Apate1, nosso empresário, pode gastar muito dinheiro com o sistema judiciário e continuar a fazer grandes investimentos pelo país, enquanto que um pobre não investe nada e vive pedindo cesta básica, bolsa família, vale-gás, escola com merenda para o filho alimentar. Ou seja, o pobre pede, o rico gasta.
A questão da sentença:
Por que vamos manter um rico na cadeia se não há lugar para todos que deveriam estar presos? O Sistema é montado para isto mesmo, o Brasil não tem lugar para todos os acusados irem para a cadeia. O juiz tem que decidir quem deve ficar lá ou não, pois não há lugares para todos. Aqui entra a matemática financeira, MAIS VALE suprimir um que investe e tem para gastar com muitos, do que liberar um que não tem nada para gastar com ninguém.
Imagine! Dez pessoas são condenadas à prisão, só há lugar para três pessoas, quem você enviaria para LÁ! Aquele que só pede ou aquele que pode lhe dar um emprego!
Justiça, o que significa este termo propriamente:
“A ordem das relações humanas ou a conduta de quem se ajusta a essa ordem2”.
E quanto ao termo “Direito”
“Existem quatro: direito Positivo; direito Natural; direito à força; direito como uma Técnica social3”.
Caro leitor amigo, pegue o primeiro termo (justiça), junte o ao segundo termo (direito), e você perceberá em pouquíssimo tempo por que o direito é uma Ciência. Somente os mais ilustríssimos cientistas são capazes de explicar porque é assim e porque não é assim.
Uma coisa e outra coisa são diferentes na mesma proporção, que são as mesmas coisas partindo dos“Doutores (Quot capita, tot sententiae4) da lei!
Por exemplo:
Um sujeito penetra num escritório de advocacia e diz ao “Advogado: (o advogado é um ser em atividade amoral, ‘condição Sine qua non5’)”:
– Matei uma pessoa!
O “Advogado” diz:
– Estão dizendo que você matou; é diferente! Quem é o senhor?
– Eu me chamo Tersistes6.
– É, realmente você matou, assim como mereceu aquela bela cajadada no lombo que traz a marca até os dias de hoje.
“Em geral. A lei é uma regra dotada de necessidade, entendendo-se por necessidade. Impossibilidade de que a coisa aconteça de outra forma. Uma força que garanta a realização da regra7”.
Se, se enquanto se, o homem pensasse menos na sua sobrevivência e analisasse o meio, o sistema e a estrutura do sistema que faz parte, com certeza, entenderia a partir da citação acima, porque há homens livres e outros não, ricos e pobres. E até!
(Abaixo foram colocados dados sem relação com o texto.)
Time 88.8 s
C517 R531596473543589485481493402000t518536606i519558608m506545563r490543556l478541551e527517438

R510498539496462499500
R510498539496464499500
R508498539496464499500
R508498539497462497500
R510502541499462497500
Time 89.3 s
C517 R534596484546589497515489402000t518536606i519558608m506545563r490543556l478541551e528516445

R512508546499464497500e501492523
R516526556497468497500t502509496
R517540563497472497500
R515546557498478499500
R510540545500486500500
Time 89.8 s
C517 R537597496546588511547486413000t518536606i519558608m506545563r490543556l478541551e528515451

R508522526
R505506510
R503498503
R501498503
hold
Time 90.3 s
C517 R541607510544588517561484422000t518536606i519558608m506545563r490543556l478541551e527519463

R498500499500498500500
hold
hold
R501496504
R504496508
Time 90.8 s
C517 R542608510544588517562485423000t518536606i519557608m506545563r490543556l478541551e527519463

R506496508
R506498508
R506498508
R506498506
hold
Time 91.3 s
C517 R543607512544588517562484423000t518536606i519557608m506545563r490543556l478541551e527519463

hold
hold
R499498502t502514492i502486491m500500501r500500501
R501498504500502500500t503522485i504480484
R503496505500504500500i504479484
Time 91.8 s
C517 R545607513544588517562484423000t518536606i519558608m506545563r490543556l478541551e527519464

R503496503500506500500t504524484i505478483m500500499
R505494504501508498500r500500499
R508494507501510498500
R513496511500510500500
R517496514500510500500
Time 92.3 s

Se você acredita em Deus, necessariamente acredita em diabo!
----------------------------------
1Na mitologia grega, Apate era um espírito que personificava o engano, o dolo e a fraude.
2 - Dicionário de Filosofia Nicola Abbagnano.
4 - Cada cabeça uma sentença
5 - em a/o qual não pode deixar de ser
6 - Personagem da Ilíada de Homero. Um soldado raso que palpitou num conselho de reis, semi-deuses e generais.
7 - Dicionário de Filosofia Nicola Abbagnano.